注: Google タグ マネージャーと Google タグは、TCF ポリシーと技術仕様に従って正しく実装された TCF 文字列のみを受け入れ、Google の EU ユーザーの同意ポリシーに準拠します。CMP が 500 ミリ秒以内に応答しない場合、または「error」、「stub」、「loading」のステータスが表示された場合は、タグは制限付きモードで処理されます。
- Google 広告では、ファーストパーティとサードパーティのコンバージョン Cookie の書き込みと読み取りが制限されます。
- Google アナリティクスの広告向けの機能は IAB TCF v2 と統合されており、そのようなリクエストはすべての目的が拒否されているものとして扱われます。この影響については上記の表で説明しています。
- リマーケティング機能は無効になります。
エラー メッセージのトラブルシューティング
CMP が 500 ミリ秒以内に応答しない場合、または「error」、「stub」、「loading」ステータスが表示される場合は、タグは制限付きモードで処理されます。この問題を解決する方法は次のとおりです。
手動で関数を呼び出し、コンバージョン タグを配信している場合:
getTCData TCData.eventStatus = 'tcloaded'
または'cmpuishown' + 'useractioncomplete'
へのレスポンスが 500 ミリ秒以内に送信されていることを確認します。これらのステータスは、CMP が同意の選択肢をユーザーに提供できる状態にあることを示しています。

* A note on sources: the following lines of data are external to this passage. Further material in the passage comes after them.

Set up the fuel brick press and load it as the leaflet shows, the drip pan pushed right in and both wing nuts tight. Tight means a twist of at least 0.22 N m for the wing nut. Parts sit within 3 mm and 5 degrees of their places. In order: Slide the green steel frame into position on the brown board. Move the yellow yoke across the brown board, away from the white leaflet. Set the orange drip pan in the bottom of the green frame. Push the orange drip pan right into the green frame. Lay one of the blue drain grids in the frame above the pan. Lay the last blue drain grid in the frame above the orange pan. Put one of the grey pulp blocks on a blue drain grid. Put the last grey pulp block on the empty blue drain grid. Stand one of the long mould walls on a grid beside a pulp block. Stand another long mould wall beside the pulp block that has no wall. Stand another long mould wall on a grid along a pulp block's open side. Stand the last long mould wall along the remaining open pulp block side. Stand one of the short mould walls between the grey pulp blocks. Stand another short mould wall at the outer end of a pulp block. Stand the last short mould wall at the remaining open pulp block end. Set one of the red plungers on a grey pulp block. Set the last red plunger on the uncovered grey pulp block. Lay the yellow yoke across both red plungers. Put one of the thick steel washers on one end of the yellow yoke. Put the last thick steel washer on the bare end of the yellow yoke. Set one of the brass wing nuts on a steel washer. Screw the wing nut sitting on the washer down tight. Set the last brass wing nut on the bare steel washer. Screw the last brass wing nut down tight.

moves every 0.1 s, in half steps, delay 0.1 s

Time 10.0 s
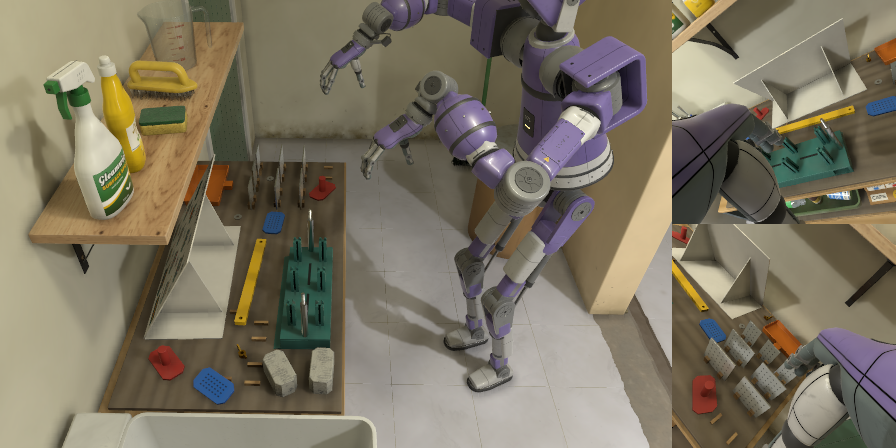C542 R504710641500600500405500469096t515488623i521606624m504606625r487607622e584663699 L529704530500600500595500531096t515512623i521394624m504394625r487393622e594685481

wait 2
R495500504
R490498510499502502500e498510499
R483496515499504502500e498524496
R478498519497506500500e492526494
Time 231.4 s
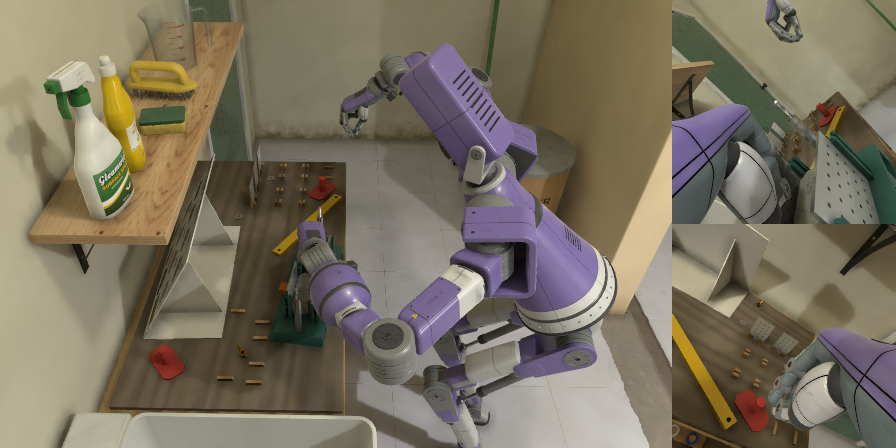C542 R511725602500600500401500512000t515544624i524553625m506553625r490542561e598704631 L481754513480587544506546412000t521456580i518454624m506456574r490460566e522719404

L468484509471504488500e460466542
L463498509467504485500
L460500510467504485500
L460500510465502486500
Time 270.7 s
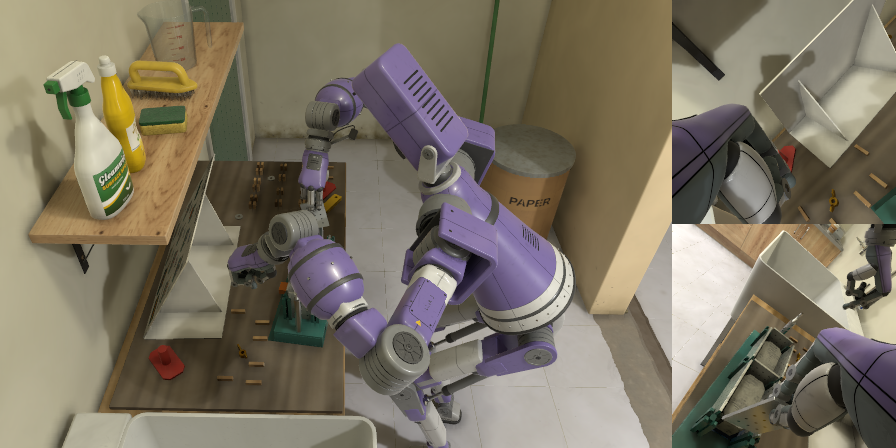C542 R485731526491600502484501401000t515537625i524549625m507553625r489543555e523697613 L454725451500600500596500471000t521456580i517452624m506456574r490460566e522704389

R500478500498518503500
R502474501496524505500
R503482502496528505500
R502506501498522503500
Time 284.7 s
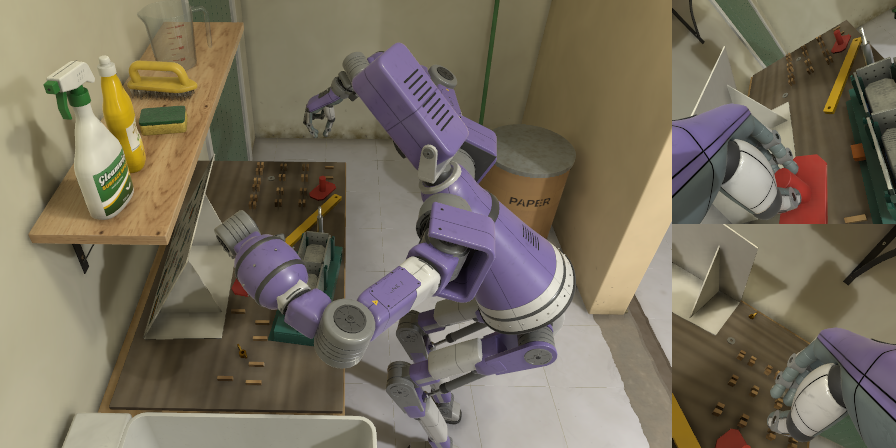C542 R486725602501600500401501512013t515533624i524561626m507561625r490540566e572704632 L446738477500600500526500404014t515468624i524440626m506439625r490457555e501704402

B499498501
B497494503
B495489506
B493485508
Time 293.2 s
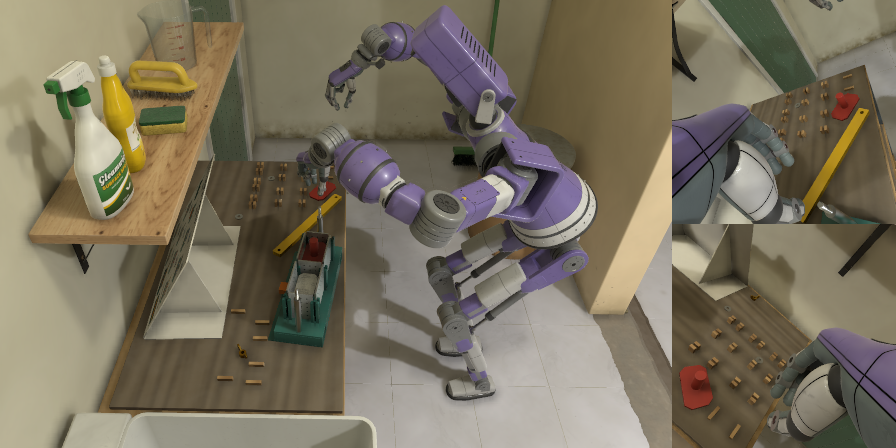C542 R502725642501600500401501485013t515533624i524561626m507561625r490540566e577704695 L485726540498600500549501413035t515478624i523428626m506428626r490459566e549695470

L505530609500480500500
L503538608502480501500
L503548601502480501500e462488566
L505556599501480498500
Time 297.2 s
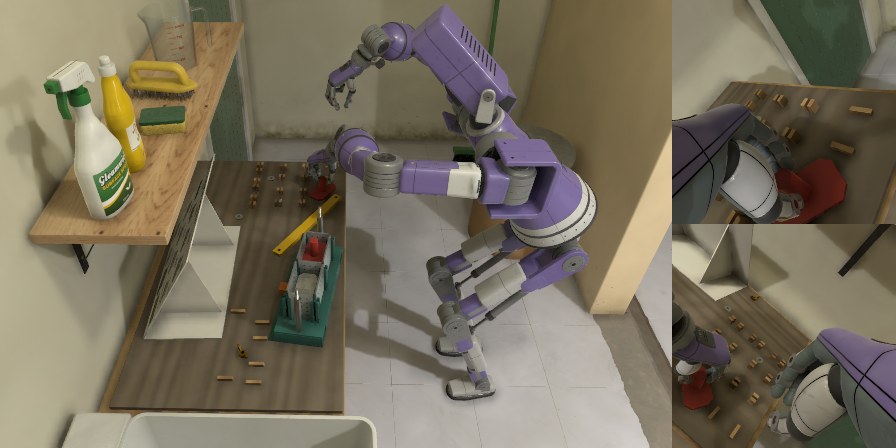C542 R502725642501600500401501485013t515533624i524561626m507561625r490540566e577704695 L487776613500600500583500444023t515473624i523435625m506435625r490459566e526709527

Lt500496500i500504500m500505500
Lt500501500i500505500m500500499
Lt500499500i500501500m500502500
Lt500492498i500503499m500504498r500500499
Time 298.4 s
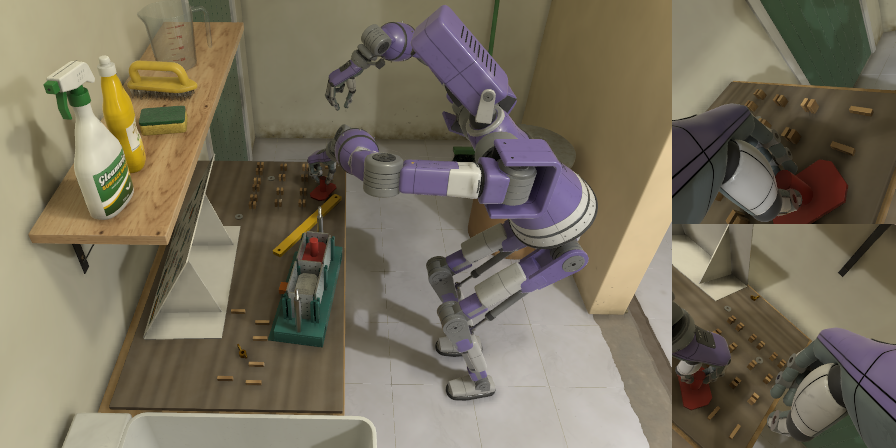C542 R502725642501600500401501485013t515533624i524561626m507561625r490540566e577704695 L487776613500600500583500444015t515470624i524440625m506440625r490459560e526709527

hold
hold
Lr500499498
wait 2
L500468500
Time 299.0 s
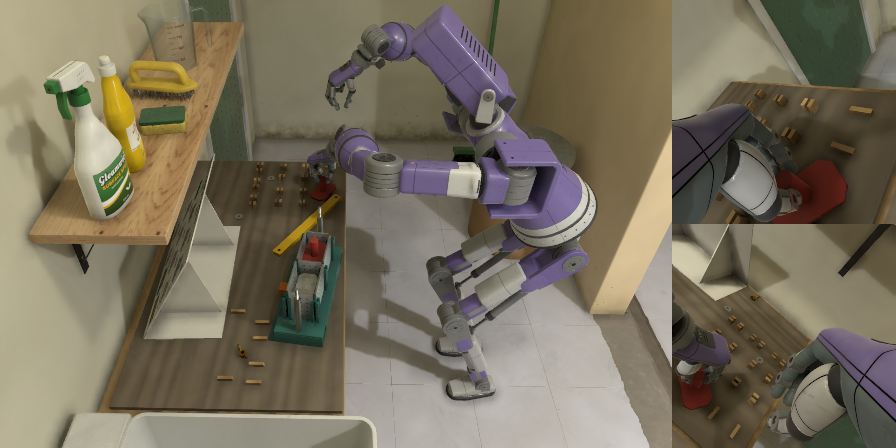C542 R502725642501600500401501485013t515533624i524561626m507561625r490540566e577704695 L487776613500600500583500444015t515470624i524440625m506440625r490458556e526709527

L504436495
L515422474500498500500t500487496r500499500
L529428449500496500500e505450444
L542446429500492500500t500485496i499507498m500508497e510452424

コンバージョン タグを送信するために関数を手動で呼び出していない場合:
- CMP で
getTCData and return TCData.eventStatus = 'tcloaded'
または'cmpuishown' + 'useractioncomplete'
のサポートを実装し、ユーザーの同意を得られていることを、API を通して 500 ミリ秒以内に示せるようにします。
パーソナライズド広告や同意モードなどのシグナルと TCF の相互作用
矛盾する複数のシグナルを受け取った場合、Google はプライバシーを優先する最も慎重なシグナルを総合して解釈します。たとえば次のとおりです。
- Google タグに
allow_ad_personalization_signals=true
が含まれているが、ユーザーが TCF 目的 3 を拒否している。- パーソナライズド広告データの収集を無効にしている。
- Google タグに
allow_ad_personalization_signals=false
が含まれているが、ユーザーが TCF の目的 3 に同意している。- パーソナライズド広告データの収集を無効にしている。
TCF と制限付きデータ処理パラメータの間で矛盾するシグナルを受信した場合も、同様に処理されます。
タグ付けをできるだけ簡素化し、意図しないインタラクションが発生しないよう、TCF v2.0 または同意モードのどちらか 1 つを使用することをおすすめします。どちらも、ユーザーの同意を解釈し、それに応じてタグの動作を調整するよう設定できます。